James Binnion Metal Arts
Phone (360) 756-6550
Toll Free (877) 408 7287
Fax (360) 756-2160


@James_Binnion
Member of the Better Business Bureau


#4

Hey all,

    How does one remove accummulated borax/flux from a crucible? I
have tried grinding it out or scraping it out under heat, but both
of these methods are laborious and unsatisfactory. Thanks. 

You will have the best result, though not great, by chipping away at
the built up flux with a screwdriver. Once you can break through it,
you can chip away a good portion of it. Do NOT do this without
safety glasses!!!

Another trick that sometimes works (a little) is putting used
crucibles upside down in your kiln through your overnight burnout
cycle. The flux will melt and some will run out of the dish. In the
end, however, the easiest thing to do is simply replace the crucible
with a new one. They are inexpensive enough that it should not be an
issue.

Mark Moretti
Alexandria, VA


#5

They are consumable, but you can also clean them. Throw it in the
pickle over night. Pull it out the next morning, rinse, and let dry
over two or three days. You’ll need to re-glaze it.

-Stanley Bright
A&M Jewelers
Catonsville, MD


#6
    They are consumable, but you can also clean them. Throw it in
the pickle over night. Pull it out the next morning, rinse, and let
dry over two or three days. You'll need to re-glaze it. 

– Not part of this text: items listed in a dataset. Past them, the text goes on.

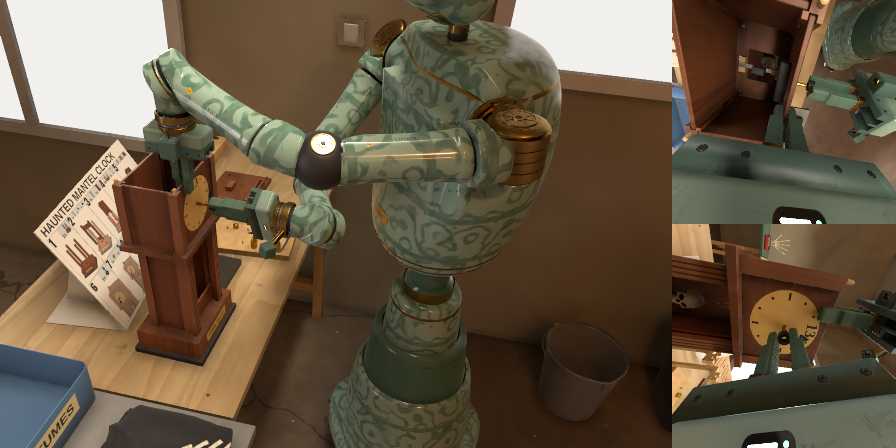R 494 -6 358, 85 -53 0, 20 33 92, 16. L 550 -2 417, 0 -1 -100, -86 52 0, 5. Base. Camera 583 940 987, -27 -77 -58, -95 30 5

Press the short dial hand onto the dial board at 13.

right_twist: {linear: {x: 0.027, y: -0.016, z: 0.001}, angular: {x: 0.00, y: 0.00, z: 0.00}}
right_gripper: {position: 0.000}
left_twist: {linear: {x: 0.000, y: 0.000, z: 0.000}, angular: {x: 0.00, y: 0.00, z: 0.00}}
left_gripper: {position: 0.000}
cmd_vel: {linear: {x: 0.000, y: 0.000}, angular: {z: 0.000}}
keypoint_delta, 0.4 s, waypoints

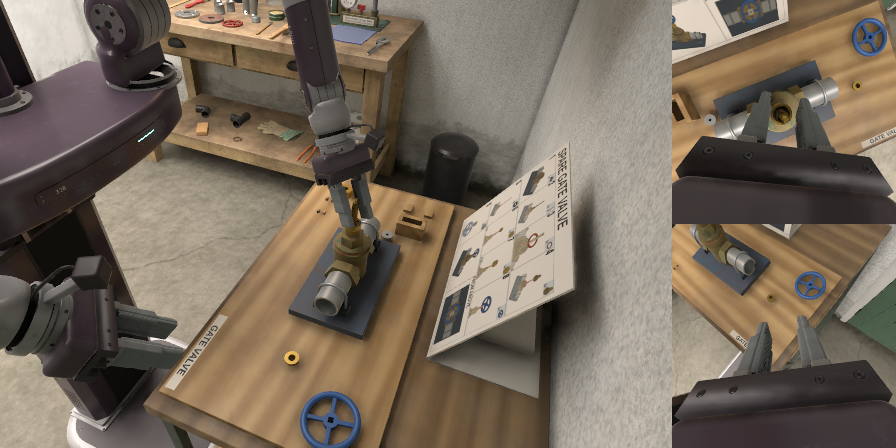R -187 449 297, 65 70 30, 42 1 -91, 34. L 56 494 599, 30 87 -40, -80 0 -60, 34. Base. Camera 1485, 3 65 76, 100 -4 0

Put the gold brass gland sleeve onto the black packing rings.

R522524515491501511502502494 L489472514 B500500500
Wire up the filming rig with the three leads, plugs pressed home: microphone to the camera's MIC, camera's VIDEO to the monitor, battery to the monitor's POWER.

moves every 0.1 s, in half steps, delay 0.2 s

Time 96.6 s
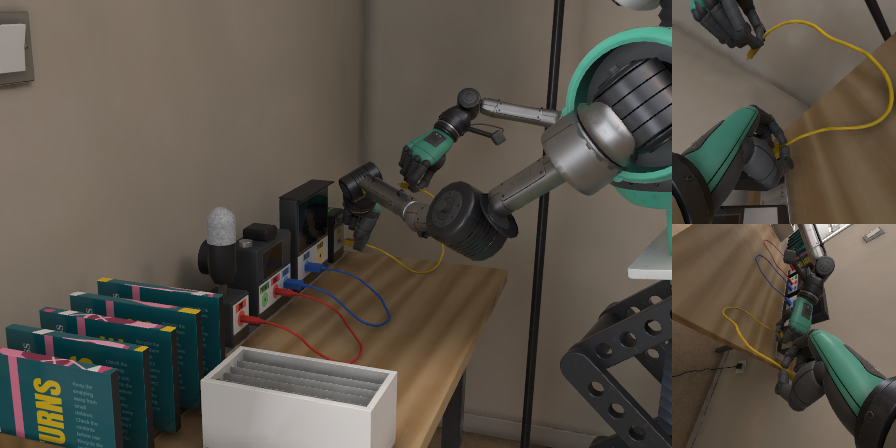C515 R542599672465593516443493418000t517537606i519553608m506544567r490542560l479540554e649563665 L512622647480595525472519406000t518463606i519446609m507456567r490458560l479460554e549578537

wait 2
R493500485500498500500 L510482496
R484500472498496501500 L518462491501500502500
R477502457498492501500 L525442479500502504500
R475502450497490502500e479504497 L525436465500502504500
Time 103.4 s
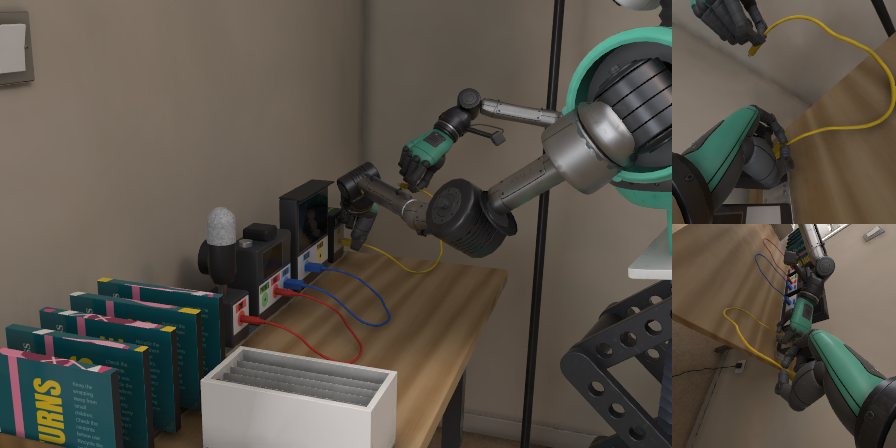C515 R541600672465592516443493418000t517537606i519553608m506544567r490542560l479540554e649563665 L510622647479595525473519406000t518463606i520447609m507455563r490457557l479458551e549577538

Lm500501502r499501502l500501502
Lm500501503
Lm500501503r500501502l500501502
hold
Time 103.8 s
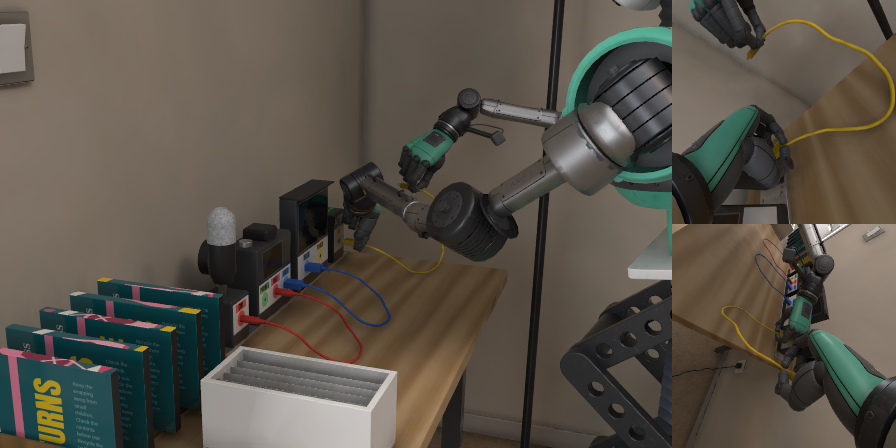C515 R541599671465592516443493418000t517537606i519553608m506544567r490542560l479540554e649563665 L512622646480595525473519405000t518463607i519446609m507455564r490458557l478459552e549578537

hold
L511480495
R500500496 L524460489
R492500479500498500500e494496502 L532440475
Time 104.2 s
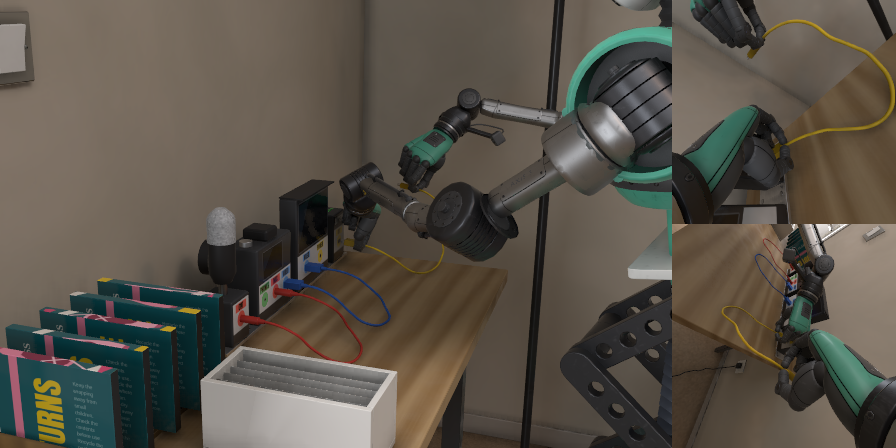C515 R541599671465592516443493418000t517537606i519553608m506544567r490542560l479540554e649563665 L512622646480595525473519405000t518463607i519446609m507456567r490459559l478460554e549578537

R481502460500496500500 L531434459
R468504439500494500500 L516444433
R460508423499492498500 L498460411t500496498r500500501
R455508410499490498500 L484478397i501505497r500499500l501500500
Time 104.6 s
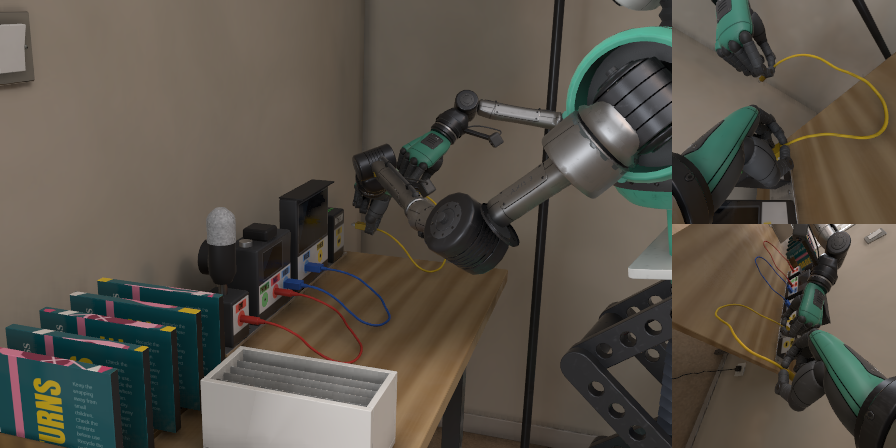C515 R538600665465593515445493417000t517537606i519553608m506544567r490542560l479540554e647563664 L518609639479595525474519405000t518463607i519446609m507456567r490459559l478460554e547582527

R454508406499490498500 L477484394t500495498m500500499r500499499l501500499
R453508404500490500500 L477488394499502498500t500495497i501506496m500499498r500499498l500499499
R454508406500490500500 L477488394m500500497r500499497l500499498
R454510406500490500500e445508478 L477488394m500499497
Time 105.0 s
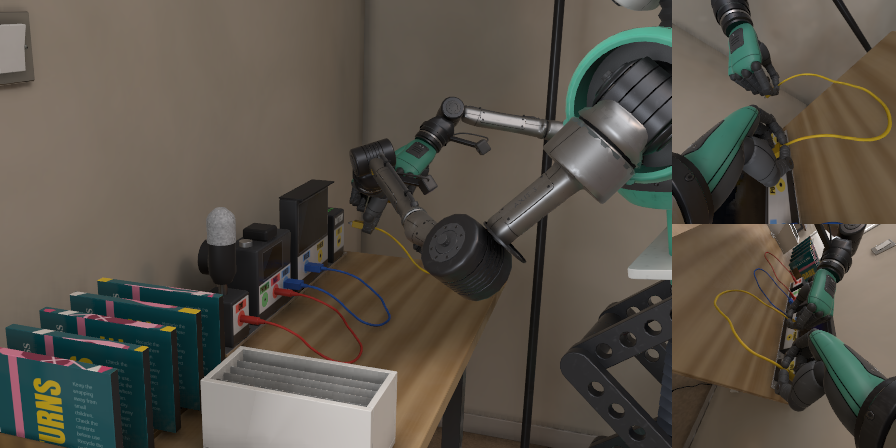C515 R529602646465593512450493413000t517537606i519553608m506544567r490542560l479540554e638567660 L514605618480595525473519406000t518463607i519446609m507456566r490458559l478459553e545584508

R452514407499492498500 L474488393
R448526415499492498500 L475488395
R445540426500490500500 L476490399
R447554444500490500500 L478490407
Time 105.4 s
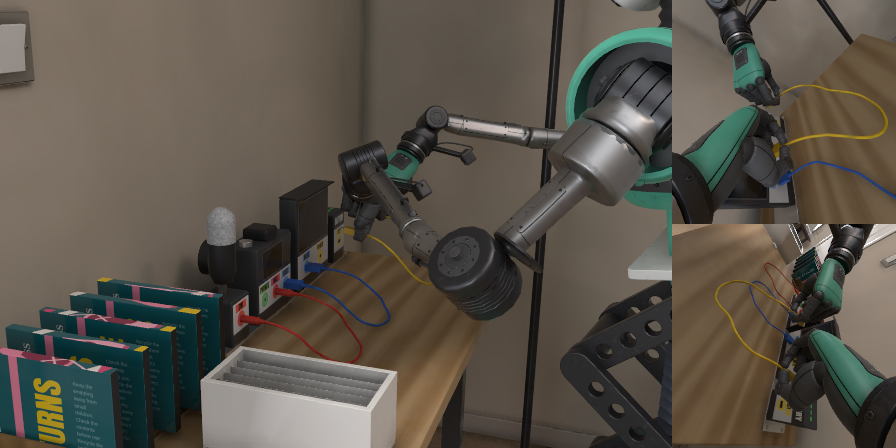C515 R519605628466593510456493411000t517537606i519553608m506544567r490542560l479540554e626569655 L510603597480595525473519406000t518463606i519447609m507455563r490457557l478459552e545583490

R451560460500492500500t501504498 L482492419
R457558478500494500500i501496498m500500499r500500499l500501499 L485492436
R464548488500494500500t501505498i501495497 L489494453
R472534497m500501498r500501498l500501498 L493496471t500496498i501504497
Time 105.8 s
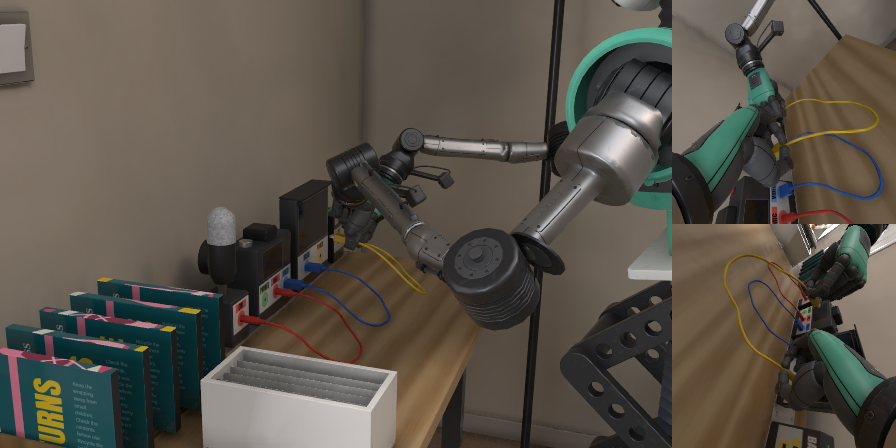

While this will dissolve the flux glass it also contaminates the
crucible with metal salts and acid . Just replace them

Jim Binnion

James Binnion Metal Arts
Phone (360) 756-6550
Toll Free (877) 408 7287
Fax (360) 756-2160


@James_Binnion
Member of the Better Business Bureau


#7
While this will dissolve the flux glass it also contaminates the
crucible with metal salts and acid . Just replace them 

WOW!.. That’s great news… I have always ‘ut the heat to them’
… ‘dripped the glass out’…never got it real clean… So, I just
through it in a pickle solution over night??? and reglaze after a few
days of drying?? Nothing more required??

Thanks,
Jim


#8

At the risk of sounding like I don’t know what I’m talking about–
So what?? You reglaze the crucible anyway… Also, I use sparex not
acid (acid-acid) in my pickle.

-Stanley Bright
A&M Jewelers
Baltimore, MD


#9

The easiest way to clean crucible is to put few tablespoons of
boraxic acid and melt it with a torch under hood /gets smoky/ swirl
crucible with molten concoction and pour it to ingot mold, after it
cools down put this staff in to pickle or muratric acid to retrieve
any metal was stuck to crucible. It is easy ,fast ,leaves crucible
completely clean and ready for next melt right away.

Rafal
www.thorrko.com


#10

Why would you go through that when you can just pickle it all out
and dump the crucible out in the pickle pot right with any extra
metal or stones you have left? I personally don’t enjoy glazing
cricibles because of the hot, bright color and also seems like a
waste of gas/time. (Read between the lines-- you can extract melee
this way from stuff you’ll be sending to refiners.)

-Stanley Bright
A&M Jewelers
Baltimore, MD


#11

When I find that the layer of flux etc. becomes too heavy I heat the
crocible as if I was going to cast and then add a fair amount of
common table salt (sodium cloride - NaCl) and mix it carefully with
the flux. This makes the flux more fluid and makes it a lot easier to
scrape off the goofy thing with a piece of iron or titanium. Works
for me and has for many years.

Kindest
Niels Lovschal


#12
    At the risk of sounding like I don't know what I'm talking
about-- So what?? You reglaze the crucible anyway..  Also, I use
sparex  not acid (acid-acid) in my pickle. 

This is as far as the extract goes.